The heat fatigue resistant high reliability lead-free solder alloy of the present invention contains 0.05 to 4.0 mass % Bi. Bi can be dissolved in the Sn matrix to improve the strength of the solder alloy. Bi can also reduce the surface tension of the solder alloy in the molten state, thereby improving the wettability and spreadability of the solder alloy. Bi can also increase the creep resistance of the solder alloy. If the Bi content is less than 0.05 mass %, the solid solution amount of Bi is small and the strength cannot be fully improved. In addition. On the other hand, if the Bi content exceeds 4.0 mass %, the solidus temperature will drop. Bi will segregate in the grain boundaries and the strength of the solder alloy will decrease. At the same time, the solder alloy itself becomes brittle and hard, and the ductility and heat fatigue resistance are also significantly reduced, and the weld cannot suppress the further expansion of cracks caused by vibration or impact. Preferably, the solder alloy includes from 0.1 to 4.0 mass % Bi, more preferably includes 0.1 to 2.0 mass % Bi, and most preferably includes 0.5 to 1.0 mass % Bi.

The heat fatigue resistant high reliability lead-free solder alloy of the present invention contains 0.5 to 6.0 mass % In. In can lower the melting temperature of the solder alloy and improve the strength of the solder alloy by solid solution strengthening. If the In content is less than 0.5 mass %, the solid solution amount of In in Sn is small, and the strength of the solder alloy will not be fully improved. In addition, the liquidus temperature of the solder alloy does not decrease. If the In content exceeds 6.0 mass %, the molten solder alloy becomes easily oxidized and the generation of voids in the weld cannot be suppressed. Preferably, the solder alloy includes from 0.5 to 4.0 mass % In, more preferably includes 0.7 to 3.0 mass % In, and most preferably includes 1.0 to 2.5 mass % In.

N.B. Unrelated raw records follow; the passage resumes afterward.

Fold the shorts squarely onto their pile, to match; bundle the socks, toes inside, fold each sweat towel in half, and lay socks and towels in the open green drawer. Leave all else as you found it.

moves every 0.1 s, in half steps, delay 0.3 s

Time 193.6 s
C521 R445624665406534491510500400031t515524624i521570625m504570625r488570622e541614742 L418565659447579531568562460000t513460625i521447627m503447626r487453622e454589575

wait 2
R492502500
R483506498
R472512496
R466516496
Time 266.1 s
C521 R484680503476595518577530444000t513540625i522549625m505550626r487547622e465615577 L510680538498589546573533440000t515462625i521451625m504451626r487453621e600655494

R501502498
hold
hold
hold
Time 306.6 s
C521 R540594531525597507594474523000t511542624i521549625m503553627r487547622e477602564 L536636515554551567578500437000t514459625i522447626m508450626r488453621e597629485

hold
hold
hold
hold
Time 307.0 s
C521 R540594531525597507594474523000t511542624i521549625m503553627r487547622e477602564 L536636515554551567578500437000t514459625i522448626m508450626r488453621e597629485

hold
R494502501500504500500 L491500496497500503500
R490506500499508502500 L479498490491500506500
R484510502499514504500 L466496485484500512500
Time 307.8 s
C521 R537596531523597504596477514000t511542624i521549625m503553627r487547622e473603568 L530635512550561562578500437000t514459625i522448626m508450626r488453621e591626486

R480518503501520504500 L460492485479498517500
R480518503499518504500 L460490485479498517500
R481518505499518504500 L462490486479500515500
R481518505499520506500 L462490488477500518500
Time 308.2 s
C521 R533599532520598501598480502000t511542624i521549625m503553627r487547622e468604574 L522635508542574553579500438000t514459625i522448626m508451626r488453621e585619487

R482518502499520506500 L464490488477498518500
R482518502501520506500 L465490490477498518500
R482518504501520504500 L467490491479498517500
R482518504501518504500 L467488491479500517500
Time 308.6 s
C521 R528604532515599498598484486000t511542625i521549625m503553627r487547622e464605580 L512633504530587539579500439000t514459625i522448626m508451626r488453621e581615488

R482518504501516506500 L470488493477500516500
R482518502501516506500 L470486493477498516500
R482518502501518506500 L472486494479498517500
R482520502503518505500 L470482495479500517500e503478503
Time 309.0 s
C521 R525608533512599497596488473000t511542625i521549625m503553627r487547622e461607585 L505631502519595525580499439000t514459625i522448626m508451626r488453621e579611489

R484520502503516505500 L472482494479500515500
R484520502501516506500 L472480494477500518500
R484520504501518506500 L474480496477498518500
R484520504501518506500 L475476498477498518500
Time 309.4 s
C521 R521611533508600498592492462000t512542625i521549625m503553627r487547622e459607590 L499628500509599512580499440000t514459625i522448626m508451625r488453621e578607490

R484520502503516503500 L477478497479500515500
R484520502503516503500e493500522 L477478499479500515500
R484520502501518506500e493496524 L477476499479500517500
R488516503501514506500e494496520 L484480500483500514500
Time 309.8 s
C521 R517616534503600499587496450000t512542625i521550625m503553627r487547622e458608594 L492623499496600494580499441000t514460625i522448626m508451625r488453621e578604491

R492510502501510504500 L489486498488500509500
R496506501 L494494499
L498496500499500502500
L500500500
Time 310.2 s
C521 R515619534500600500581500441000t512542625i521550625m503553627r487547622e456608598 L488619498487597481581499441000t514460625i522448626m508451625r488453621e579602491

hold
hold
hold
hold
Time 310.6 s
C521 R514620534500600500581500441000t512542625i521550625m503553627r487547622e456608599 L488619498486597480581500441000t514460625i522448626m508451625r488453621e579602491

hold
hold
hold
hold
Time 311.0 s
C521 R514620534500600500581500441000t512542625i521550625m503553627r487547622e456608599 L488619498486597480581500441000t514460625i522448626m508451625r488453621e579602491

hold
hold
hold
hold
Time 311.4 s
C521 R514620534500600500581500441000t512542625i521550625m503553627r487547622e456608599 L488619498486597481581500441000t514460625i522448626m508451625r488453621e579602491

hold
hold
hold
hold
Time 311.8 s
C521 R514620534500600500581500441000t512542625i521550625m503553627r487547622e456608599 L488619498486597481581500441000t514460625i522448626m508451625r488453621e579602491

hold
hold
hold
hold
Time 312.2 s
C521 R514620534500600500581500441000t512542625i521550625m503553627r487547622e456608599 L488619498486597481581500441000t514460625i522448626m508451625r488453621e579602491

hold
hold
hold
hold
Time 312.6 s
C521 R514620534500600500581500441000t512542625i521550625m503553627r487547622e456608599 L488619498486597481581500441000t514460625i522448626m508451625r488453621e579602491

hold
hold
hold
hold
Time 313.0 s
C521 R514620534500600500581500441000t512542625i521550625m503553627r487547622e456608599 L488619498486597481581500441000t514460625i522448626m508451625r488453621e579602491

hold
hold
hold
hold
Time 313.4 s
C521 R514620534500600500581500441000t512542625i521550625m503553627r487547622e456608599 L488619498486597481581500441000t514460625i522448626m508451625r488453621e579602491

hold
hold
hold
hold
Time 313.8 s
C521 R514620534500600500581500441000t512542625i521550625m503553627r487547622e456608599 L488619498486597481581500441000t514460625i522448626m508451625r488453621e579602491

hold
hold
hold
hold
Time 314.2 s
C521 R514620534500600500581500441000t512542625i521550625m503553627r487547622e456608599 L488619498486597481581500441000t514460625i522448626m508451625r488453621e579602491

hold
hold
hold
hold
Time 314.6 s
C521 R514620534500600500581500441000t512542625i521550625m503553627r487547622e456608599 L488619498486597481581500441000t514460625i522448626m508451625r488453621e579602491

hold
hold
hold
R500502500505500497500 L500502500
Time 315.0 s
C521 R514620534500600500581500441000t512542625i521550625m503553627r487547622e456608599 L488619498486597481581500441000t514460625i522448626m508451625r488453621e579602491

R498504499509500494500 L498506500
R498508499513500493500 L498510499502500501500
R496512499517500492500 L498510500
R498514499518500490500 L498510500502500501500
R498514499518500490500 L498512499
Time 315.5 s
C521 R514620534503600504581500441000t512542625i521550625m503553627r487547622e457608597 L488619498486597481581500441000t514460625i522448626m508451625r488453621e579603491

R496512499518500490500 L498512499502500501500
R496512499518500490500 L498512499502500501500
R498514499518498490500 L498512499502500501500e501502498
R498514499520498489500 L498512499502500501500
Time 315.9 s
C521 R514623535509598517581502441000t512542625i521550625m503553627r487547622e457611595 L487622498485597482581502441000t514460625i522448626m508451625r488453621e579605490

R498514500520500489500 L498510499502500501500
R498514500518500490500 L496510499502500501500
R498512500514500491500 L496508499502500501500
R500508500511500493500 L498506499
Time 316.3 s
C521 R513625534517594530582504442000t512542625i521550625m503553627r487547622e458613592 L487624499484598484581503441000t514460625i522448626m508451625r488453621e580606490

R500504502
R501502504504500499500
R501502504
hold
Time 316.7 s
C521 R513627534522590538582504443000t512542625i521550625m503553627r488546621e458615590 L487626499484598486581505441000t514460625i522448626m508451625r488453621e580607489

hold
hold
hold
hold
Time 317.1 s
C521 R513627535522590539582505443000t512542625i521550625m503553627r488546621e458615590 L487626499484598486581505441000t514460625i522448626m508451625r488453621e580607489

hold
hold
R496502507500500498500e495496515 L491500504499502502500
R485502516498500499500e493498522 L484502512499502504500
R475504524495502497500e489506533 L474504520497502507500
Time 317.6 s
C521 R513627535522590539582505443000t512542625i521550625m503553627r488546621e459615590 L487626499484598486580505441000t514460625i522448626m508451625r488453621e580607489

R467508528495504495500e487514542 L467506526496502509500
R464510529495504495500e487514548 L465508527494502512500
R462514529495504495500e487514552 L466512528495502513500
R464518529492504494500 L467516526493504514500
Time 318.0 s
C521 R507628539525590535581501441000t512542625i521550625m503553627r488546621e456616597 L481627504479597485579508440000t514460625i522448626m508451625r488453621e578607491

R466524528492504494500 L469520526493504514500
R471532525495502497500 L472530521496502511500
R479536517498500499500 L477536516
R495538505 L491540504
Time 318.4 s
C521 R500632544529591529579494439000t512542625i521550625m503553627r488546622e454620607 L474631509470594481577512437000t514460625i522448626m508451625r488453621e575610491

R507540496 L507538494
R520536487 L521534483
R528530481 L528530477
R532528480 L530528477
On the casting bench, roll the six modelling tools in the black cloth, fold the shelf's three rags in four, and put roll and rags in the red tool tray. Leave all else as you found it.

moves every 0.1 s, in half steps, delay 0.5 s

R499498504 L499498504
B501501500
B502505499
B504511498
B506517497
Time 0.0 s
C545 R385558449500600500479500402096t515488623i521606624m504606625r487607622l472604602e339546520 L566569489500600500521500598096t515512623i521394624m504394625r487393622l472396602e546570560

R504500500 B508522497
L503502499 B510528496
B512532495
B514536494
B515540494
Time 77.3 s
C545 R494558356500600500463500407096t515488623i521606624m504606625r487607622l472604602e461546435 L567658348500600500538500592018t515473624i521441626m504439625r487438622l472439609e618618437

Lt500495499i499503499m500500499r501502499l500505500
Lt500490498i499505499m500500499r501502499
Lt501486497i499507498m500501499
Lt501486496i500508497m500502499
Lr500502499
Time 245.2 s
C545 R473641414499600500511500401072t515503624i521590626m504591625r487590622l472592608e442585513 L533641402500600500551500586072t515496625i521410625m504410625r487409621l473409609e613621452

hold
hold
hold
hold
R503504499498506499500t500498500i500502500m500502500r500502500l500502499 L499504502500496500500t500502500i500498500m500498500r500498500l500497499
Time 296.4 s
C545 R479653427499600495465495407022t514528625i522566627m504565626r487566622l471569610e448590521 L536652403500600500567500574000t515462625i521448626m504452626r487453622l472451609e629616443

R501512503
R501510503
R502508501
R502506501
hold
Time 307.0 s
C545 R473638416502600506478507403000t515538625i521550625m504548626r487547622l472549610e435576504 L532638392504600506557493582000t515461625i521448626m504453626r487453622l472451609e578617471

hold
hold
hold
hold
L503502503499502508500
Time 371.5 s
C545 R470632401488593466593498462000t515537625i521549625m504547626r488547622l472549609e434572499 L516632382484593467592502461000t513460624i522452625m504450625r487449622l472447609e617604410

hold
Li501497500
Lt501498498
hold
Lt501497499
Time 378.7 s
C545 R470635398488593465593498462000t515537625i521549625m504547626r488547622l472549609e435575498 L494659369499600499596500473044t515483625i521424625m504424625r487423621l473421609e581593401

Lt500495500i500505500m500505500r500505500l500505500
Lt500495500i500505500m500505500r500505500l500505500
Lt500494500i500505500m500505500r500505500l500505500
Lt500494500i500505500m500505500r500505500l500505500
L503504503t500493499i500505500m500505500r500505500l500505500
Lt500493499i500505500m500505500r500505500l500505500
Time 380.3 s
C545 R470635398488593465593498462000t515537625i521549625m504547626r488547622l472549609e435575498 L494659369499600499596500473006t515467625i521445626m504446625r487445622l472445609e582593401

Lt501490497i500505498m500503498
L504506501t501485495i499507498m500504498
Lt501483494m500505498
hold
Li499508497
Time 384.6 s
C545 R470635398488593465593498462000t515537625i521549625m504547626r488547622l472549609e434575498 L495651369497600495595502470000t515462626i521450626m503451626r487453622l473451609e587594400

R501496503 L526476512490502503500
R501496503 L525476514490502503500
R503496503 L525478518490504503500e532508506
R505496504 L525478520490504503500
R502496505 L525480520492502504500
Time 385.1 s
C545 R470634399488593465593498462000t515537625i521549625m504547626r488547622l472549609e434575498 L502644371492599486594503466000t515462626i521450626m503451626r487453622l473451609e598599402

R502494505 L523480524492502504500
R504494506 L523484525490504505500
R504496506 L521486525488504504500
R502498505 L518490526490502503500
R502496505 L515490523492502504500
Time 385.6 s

The heat fatigue resistant high reliability lead-free solder alloy of the present invention contains 0.5 to 1.2 mass % Ni. It is uniformly dispersed in the Cu ₆ Sn ₅ phase, making the particle size of IMC fine, improving the bonding strength, impact resistance and thermal cycle resistance of the solder joint. The fine particle size allows the stress that generates cracks to be dispersed in many particle size directions, slowing down the further expansion of the cracks. Ni can also inhibit the diffusion and reaction of the plating components of semiconductor components and external substrates into the solder alloy during soldering. If the Ni content is less than 0.5 mass %, the bonding strength of the solder joint cannot be effectively improved. If the Ni content exceeds 1.2 mass %, the wettability of the solder alloy deteriorates, and the liquidus temperature increases sharply. If the soldering temperature is too high, the electronic components may be thermally damaged. Preferably, the solder alloy includes from 0.5 to 1.0 mass % Ni, more preferably includes 0.5 to 0.6 mass % Ni, and most preferably includes 0.1 to 0.3 mass % Ni.

The heat fatigue resistant high reliability lead-free solder alloy of the present invention contains 0.001 to 0.2 mass % Co. Adding a trace amount of Co can refine the grains just like Ni. During solidification, a large number of Co solidification nuclei are generated in the solder alloy, the growth of the Sn phase precipitated around is suppressed, and the overall structure becomes finer. If the content of Co is less than 0.001 mass %, it cannot play the role of refining the alloy structure and improving the bonding strength. If the content of Co is higher than 0.2 mass %, the wettability of the solder alloy deteriorates and the melting point becomes higher. Preferably, the solder alloy includes from 0.001 to 0.1 mass % Co, more preferably includes 0.01 to 0.08 mass % Co, and most preferably includes 0.01 to 0.03 mass % Co.

The thermal fatigue resistant high reliability lead-free solder alloy of the present invention further comprises trace elements and/or RE (rare earth elements).

Among them, the trace elements consist of P and/or Ge.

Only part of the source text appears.